A *communality* is the proportion of an item's variance that is explained by all factors together. High communality means the item is well-captured by the factor structure; low communality suggests it carries mostly unique, item-specific variance.

import numpy as np
import matplotlib.pyplot as plt
from sklearn.decomposition import FactorAnalysis
from sklearn.preprocessing import StandardScaler

rng = np.random.default_rng(42)
n = 300
noise = 0.6
extrav    = rng.normal(0, 1, n)
conscient = rng.normal(0, 1, n)
openness  = rng.normal(0, 1, n)
items = np.column_stack([
    extrav     + rng.normal(0, noise, n), extrav     + rng.normal(0, noise, n),
    extrav     + rng.normal(0, noise, n), extrav     + rng.normal(0, noise, n),
    conscient  + rng.normal(0, noise, n), conscient  + rng.normal(0, noise, n),
    conscient  + rng.normal(0, noise, n), conscient  + rng.normal(0, noise, n),
    openness   + rng.normal(0, noise, n), openness   + rng.normal(0, noise, n),
    openness   + rng.normal(0, noise, n), openness   + rng.normal(0, noise, n),
])
names = [f"E{i}" for i in range(1,5)] + [f"C{i}" for i in range(1,5)] + [f"O{i}" for i in range(1,5)]

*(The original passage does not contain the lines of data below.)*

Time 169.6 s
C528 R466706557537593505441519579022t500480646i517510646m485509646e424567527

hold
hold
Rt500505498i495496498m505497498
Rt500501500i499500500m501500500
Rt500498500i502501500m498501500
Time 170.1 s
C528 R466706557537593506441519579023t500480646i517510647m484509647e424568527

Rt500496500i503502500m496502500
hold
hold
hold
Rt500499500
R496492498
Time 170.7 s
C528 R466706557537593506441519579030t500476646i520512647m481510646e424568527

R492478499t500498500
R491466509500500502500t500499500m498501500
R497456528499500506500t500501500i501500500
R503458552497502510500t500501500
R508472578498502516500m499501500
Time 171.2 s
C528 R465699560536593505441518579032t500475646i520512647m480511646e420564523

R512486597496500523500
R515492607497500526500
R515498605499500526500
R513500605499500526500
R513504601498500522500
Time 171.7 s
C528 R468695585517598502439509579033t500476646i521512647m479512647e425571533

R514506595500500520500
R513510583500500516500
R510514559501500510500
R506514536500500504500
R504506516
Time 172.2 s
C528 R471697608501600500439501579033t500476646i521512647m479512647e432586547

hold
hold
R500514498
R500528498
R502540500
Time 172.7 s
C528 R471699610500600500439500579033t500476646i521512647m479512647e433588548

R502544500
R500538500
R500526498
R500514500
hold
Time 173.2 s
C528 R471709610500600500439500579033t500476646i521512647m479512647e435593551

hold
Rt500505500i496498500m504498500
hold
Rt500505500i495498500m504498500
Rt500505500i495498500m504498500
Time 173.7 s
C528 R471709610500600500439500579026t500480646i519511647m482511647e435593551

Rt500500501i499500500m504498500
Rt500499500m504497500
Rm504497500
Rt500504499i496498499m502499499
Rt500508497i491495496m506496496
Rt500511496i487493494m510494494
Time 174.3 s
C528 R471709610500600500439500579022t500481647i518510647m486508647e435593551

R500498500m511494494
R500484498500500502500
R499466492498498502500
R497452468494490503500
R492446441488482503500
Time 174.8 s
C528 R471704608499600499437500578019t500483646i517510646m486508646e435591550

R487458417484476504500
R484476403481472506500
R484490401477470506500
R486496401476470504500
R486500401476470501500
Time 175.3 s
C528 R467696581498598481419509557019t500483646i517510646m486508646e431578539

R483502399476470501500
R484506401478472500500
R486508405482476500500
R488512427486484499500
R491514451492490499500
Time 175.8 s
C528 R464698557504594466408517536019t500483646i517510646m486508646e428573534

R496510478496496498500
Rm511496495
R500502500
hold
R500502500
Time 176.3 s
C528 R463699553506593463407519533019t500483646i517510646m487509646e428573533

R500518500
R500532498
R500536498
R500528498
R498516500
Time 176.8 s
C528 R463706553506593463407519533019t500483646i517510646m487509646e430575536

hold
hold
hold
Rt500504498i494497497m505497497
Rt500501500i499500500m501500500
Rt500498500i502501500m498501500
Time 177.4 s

X = StandardScaler().fit_transform(items)
fa = FactorAnalysis(n_components=3, rotation="varimax", random_state=42)
fa.fit(X)
loadings = fa.components_.T

communalities = np.sum(loadings**2, axis=1)
uniqueness = 1 - communalities

fig, ax = plt.subplots(figsize=(10, 4))
x = np.arange(12)
ax.bar(x, communalities, color="steelblue", label="Communality (shared variance)")
ax.bar(x, uniqueness, bottom=communalities, color="lightcoral", label="Uniqueness (item-specific)")
ax.set_xticks(x)
ax.set_xticklabels(names)
ax.axhline(0.4, color="black", linestyle="--", linewidth=1, label="Communality = 0.4 threshold")
ax.set_ylabel("Proportion of item variance")
ax.set_title("Communalities and uniqueness per survey item")
ax.legend()
plt.tight_layout()
plt.show()

- `communalities = np.sum(loadings**2, axis=1)` sums squared loadings across factors for each item — this is the standard communality formula.
- `uniqueness = 1 - communalities` is the proportion of variance not explained by any factor. `fa.noise_variance_` contains the model's own uniqueness estimates, which will closely match.
- Items with communality below 0.40 (dashed line) are weak indicators — they share little variance with the factors and might be candidates for removal from the survey.

### Conclusion

Factor analysis is the right tool when you have a theoretical expectation that observed variables reflect underlying constructs: intelligence, brand loyalty, clinical symptoms. Varimax rotation makes the factor structure interpretable by concentrating each item's loading on one factor, and communalities tell you which items are worth keeping.

For variance-based dimensionality reduction without a latent-variable model, see [principal component analysis](/tutorials/principal-component-analysis). For regression with many correlated predictors, see [multiple linear regression with scikit-learn](/tutorials/multiple-linear-regression-sklearn).